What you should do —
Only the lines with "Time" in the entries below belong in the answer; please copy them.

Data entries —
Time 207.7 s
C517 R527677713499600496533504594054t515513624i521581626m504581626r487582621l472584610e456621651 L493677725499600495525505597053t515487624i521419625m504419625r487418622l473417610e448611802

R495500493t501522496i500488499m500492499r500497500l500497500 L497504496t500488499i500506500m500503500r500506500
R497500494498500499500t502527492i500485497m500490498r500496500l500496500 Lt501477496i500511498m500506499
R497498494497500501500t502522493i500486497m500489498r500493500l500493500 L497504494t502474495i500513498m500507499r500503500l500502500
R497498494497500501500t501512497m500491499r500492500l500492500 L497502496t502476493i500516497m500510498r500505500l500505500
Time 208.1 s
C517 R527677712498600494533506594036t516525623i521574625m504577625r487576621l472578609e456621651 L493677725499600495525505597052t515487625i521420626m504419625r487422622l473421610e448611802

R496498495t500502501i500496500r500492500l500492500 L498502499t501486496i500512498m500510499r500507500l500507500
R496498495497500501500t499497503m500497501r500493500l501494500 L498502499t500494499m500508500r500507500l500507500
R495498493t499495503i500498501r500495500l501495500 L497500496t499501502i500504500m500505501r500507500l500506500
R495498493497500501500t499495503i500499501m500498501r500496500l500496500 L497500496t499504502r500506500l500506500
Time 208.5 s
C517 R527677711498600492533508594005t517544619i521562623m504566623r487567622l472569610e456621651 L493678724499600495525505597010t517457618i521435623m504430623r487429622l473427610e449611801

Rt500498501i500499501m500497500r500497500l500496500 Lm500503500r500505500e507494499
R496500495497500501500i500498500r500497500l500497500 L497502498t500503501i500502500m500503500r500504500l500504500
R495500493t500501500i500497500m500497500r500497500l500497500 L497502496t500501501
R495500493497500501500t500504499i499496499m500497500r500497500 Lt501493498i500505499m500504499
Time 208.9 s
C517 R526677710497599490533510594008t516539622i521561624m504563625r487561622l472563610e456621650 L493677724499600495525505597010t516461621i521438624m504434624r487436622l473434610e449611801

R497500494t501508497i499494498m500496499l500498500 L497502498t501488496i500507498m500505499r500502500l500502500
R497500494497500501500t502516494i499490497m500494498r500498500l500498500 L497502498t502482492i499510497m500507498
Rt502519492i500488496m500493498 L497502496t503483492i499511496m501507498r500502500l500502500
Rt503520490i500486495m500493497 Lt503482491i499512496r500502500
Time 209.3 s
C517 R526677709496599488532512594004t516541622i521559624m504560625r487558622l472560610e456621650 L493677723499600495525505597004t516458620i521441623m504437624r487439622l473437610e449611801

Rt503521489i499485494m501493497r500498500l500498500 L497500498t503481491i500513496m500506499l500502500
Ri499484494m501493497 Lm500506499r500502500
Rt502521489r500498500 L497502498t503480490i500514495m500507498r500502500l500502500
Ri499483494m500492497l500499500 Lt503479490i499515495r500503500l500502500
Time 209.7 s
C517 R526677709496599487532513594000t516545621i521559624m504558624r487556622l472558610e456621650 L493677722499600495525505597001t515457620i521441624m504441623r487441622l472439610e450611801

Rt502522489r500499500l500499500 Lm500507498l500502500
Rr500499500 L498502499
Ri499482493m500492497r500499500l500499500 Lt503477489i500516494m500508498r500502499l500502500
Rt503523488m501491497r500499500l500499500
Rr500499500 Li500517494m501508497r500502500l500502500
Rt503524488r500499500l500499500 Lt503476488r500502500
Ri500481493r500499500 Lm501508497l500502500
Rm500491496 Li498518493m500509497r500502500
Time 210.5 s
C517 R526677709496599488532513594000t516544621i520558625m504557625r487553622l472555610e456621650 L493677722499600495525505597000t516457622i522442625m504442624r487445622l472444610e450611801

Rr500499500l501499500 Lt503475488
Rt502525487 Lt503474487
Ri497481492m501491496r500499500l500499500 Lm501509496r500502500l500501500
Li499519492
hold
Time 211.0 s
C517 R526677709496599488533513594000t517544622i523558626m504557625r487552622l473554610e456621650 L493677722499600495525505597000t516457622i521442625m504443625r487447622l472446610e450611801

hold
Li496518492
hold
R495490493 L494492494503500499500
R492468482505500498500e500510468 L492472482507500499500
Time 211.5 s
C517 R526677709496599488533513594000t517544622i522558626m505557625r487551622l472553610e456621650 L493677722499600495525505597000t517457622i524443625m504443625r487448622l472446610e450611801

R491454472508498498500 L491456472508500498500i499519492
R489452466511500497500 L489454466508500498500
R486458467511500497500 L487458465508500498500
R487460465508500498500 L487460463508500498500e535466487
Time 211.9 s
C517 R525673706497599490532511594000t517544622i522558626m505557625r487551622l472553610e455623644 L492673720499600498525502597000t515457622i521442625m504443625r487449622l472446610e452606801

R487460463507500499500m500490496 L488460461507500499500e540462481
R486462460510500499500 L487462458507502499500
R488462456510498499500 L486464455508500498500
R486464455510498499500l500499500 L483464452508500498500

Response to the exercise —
Time 207.7 s
Time 208.1 s
Time 208.5 s
Time 208.9 s
Time 209.3 s
Time 209.7 s
Time 210.5 s
Time 211.0 s
Time 211.5 s
Time 211.9 s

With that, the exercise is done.